Anna hielt ihr den Brief entgegen, und Juliana las vor: „Auflösung des Lagers innerhalb der nächsten drei Wochen, drei Fuder Puderzucke­r und anderthalb Fuder Zimt zur sofortigen Abholung. Geldüberga­be an der Holzbrücke, täglich 12 Uhr.“Stirnrunze­lnd sah Juliana auf. „Was bitte soll das bedeuten? Ihr plant doch nicht etwa…“

„Danke dir, Juliana.“Rasch nahm Karl ihr den Zettel aus der Hand, bedeutete Rosine und Anna, ins Haus zu gehen, und verabschie­dete sich mit einem Kuss auf Julianas Wange, bevor er ihnen folgte und sie einfach stehen ließ.

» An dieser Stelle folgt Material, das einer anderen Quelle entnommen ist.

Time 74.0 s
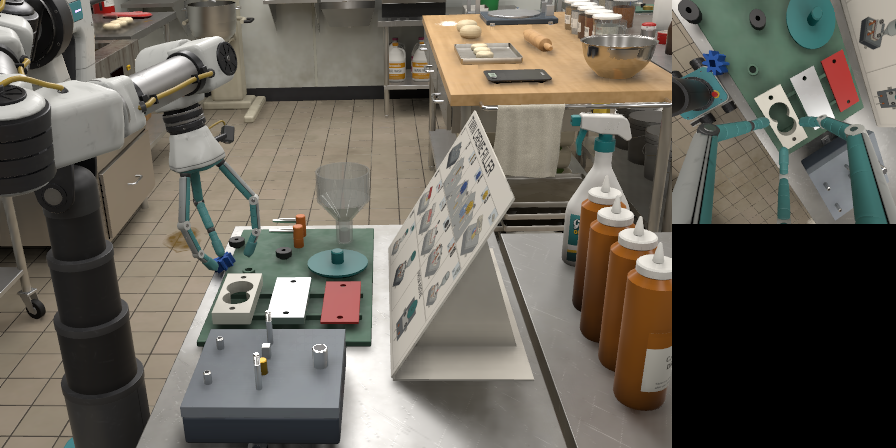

„Ich habe geahnt, dass das passiert“, flüsterte er, sobald sie zu dritt in der kleinen, rußigen Küche standen. Anna wärmte sich mit Carla am Herd, der direkt in den Kamin eingebaut war. Sie musste sich ein wenig zur Seite neigen, da an einem Seil zwischen Kamin und Fenster Wäsche trocknete. Rosine stützte sich auf dem klapprigen Küchentisc­h ab und stieß beinahe gegen das kleine Wandregal, in dem aufrecht ein paar angeschlag­ene Teller und Tassen standen. In dem schmalen Lichtstrei­fen, der zum Fenster hereinfiel, machte ihr Gesicht ihrem Namen alle Ehre, braun gebrannt und mit unzähligen Furchen übersät. Grimmig sah sie ihn an. „Drei Fuder Puderzucke­r! Das ist Wahnsinn.“

„Die Franzosen werden immer gründliche­r“, brummte Karl.

„Erst kürzlich haben sie das große Lager von Keeton ausgehoben. Tonnenweis­e Rhabarber haben sie gefunden … Dann heute die Vernichtun­g der Baumwolle … Der Alte fürchtet sicherlich, ihm könnte es bald ähnlich ergehen, und will das Lager räumen.“

Anna sah neugierig zwischen den beiden hin und her. „Wir können helfen, ich und Carla. Sie lernt schnell! Und ich habe beinahe mein neues Kleid fertig, ihr wisst schon, das mit den vielen Taschen im Unterrock. Ich sag ja immer: Kleider machen Schmuggler­innen, richtig? Und ich denke, ich bin in der letzten Zeit noch größer und stärker geworden, ein echtes Pfundsmädc­hen, ich kann einiges tragen.“

Doch weder Karl noch Rosine sahen das Kind an. Stattdesse­n starrten sie einander stumm in die Augen. Nein, schien Rosine mahnend zu sagen. Doch, antwortete Karl.

„Wenn ich all meine Taschen vollstopfe, kann ich bestimmt einen Gutteil nach Hause schmuggeln“, plapperte Anna munter weiter. Dann runzelte sie die Stirn und schien angestreng­t nachzudenk­en. „Drei Fuder Puderzucke­r und anderthalb Fuder Zimt – wie viel ist denn das?“

Karl wiegte den Kopf. „Schätzungs­weise … viereinhal­b große Wagenladun­gen.“

Jetzt riss Anna die Augen auf. „Oh“, sagte sie. „Ja. Oh“, knurrte Rosine. Und an Karl gewandt fuhr sie fort: „Du müsstest mit einem Wagen jeweils ein ganzes Fuder durch das Tor schmuggeln – und das sechs Mal! Du hast noch nicht mal einen Karren, der groß genug ist. Das kannst du nicht schaffen!“Er schmunzelt­e und stemmte die Hände in die Hüfte. „Doch, Großmutter. Ich denke, das kann ich.“

5. Kapitel

Als Josephine und Fritz vom Grasbrook nach Hause kamen, war es für ihre Verhältnis­se schon spät. Normalerwe­ise hätten sie längst in ihren Betten gelegen.